Fundamentally we are a logistics business since that is the core of it. We use that to enable other categories. We have enabled our stores to do that and we also enable a marketplace. Like every other local store in the country will go ahead and be listed on Dunzo when we prioritize it. 

When you order something from Amazon and it comes in the next day, it should not happen because the item is somewhere in a nearby store. They can deliver it to you in 15 minutes because we enable them to do so. Over the next five years, that's the biggest thing to be able to achieve, to ensure that next-day delivery doesn't exist at all in this country, at least for your most important needs. There are many like Zepto and Swiggy that have also started this. But I think there are still a lot of areas that haven’t been tapped yet and there is potential there.


At some point, the goal is that every local store should be able to deliver to you in 45-60 minutes, and we believe in 5 years' time next-day delivery will be dead. 

Strategy To Capture The Huge Market

We have all looked at how big the market is and understood that it is massive. This is a market which has multiple sizes of retailers. The challenge is to make the unit economics work. In food delivery, the unit economics can be given, there is a 25-30 per cent margin and if you manage the average order value, you can survive easily. But here, one has to be very innovative regarding the business model to be able to create a market. We are a form of retail. People will buy these items through one more means. This is that one more means. The local stores will start having a more localized selection.

We are the closest channel from intent to consumption. If you have an intent to consume something, we can make you consume it in 15 minutes. That is magic. 

Entrepreneur’s Job 

We're in the business of making sure that the instant requirements of customers are delivered to them. We have always wanted to build an SOV(share of voice) which was different Out of some of the things which we really care about is diversity. We believe that if we have diverse opinions on the team, your product and your experience as a business are usually better because we are catering to a lot of customers and the customers are diverse. If that is not reflected in your team, then it will go ahead and show up on your product. 

Running a company is a very thankless job. From afar like it looks very cool to offer probably but it's a very thankless job. I don't think any fundraising is easy. It just looks very easy from the outside. Everything that's wrong is your problem. Validation comes whenever money gets raised, you believe by somebody external is validating the process.
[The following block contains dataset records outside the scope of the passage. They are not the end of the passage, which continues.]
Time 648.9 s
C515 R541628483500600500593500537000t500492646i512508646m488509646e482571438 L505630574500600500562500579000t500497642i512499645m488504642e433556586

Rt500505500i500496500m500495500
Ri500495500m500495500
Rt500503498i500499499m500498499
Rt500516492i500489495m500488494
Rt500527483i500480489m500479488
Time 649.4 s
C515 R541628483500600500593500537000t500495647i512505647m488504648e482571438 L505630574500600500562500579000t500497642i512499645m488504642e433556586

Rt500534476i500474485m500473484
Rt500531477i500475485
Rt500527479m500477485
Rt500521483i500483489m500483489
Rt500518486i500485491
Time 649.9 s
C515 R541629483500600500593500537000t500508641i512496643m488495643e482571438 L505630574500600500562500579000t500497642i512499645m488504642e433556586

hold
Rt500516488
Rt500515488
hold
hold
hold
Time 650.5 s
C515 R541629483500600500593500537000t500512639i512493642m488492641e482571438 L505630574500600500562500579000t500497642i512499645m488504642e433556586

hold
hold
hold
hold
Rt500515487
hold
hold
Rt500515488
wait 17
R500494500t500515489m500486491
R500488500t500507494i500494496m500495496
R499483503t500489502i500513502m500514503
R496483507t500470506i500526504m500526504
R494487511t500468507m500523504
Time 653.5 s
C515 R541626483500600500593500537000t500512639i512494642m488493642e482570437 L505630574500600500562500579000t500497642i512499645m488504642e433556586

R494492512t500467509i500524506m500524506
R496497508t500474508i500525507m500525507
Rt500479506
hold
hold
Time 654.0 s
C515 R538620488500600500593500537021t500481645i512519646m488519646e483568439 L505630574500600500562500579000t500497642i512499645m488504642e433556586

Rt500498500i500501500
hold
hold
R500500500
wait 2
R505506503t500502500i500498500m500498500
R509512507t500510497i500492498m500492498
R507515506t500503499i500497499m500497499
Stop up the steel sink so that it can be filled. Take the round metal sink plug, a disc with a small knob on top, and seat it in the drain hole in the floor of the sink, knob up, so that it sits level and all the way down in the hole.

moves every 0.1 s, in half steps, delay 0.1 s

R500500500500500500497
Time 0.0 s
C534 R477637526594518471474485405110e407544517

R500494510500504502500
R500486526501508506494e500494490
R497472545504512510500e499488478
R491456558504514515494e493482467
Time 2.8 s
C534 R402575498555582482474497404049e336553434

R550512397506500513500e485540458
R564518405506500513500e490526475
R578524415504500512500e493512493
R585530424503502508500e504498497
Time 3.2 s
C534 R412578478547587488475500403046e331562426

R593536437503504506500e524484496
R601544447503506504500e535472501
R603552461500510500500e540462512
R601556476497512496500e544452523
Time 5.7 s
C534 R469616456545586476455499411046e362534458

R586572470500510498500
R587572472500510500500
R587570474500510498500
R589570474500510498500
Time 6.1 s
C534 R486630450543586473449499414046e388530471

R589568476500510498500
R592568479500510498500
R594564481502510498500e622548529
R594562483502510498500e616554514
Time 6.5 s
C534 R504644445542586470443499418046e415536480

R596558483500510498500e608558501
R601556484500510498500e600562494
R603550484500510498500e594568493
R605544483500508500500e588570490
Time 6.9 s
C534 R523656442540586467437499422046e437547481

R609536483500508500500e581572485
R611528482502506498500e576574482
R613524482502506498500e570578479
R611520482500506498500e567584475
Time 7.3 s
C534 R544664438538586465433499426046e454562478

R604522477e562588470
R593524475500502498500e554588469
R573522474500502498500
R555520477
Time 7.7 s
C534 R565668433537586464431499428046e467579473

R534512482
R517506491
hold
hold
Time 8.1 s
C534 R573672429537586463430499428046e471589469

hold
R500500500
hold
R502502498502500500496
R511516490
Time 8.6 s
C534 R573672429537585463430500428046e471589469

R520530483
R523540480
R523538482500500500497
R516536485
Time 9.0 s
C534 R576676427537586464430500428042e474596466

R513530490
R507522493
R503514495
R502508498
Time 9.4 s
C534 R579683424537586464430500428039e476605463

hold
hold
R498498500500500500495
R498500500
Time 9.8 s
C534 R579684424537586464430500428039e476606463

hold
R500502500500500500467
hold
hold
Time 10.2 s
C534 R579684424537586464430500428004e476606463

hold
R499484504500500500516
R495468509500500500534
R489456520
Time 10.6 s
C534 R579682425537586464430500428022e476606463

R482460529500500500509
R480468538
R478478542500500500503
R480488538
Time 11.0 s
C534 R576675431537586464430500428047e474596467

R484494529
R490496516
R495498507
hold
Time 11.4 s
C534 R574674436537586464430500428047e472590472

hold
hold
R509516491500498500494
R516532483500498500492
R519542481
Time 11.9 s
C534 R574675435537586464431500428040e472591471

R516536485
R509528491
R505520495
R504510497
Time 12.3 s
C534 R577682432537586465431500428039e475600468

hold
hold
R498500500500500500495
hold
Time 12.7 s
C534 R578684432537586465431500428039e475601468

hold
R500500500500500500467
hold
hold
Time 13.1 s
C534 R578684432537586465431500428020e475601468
Sustaining For The Longer Run

For the next nine months, we are focusing on two major areas. One is to be able to drive a much higher operating leverage out of our existing business. In 2023 we will go out and launch in more cities, 

Customer behaviour and expectation change much more rapidly than you can keep up with. There is a quote from Jeff Bezos, “At some point, Amazon will fail, but it is our job to delay it as far as possible.” The only thing that you have a real sustainable advantage around is to make sure that you execute better.

At Dunzo, if we have an idea we test it out. It can be the most outrageous idea in the world but we will test it.

Dunzo’s Biswas candidly respond when asked to share a piece of advice and said, “No, we don't give advice, philosophy and advice are overrated. we prefer to learn by doing.”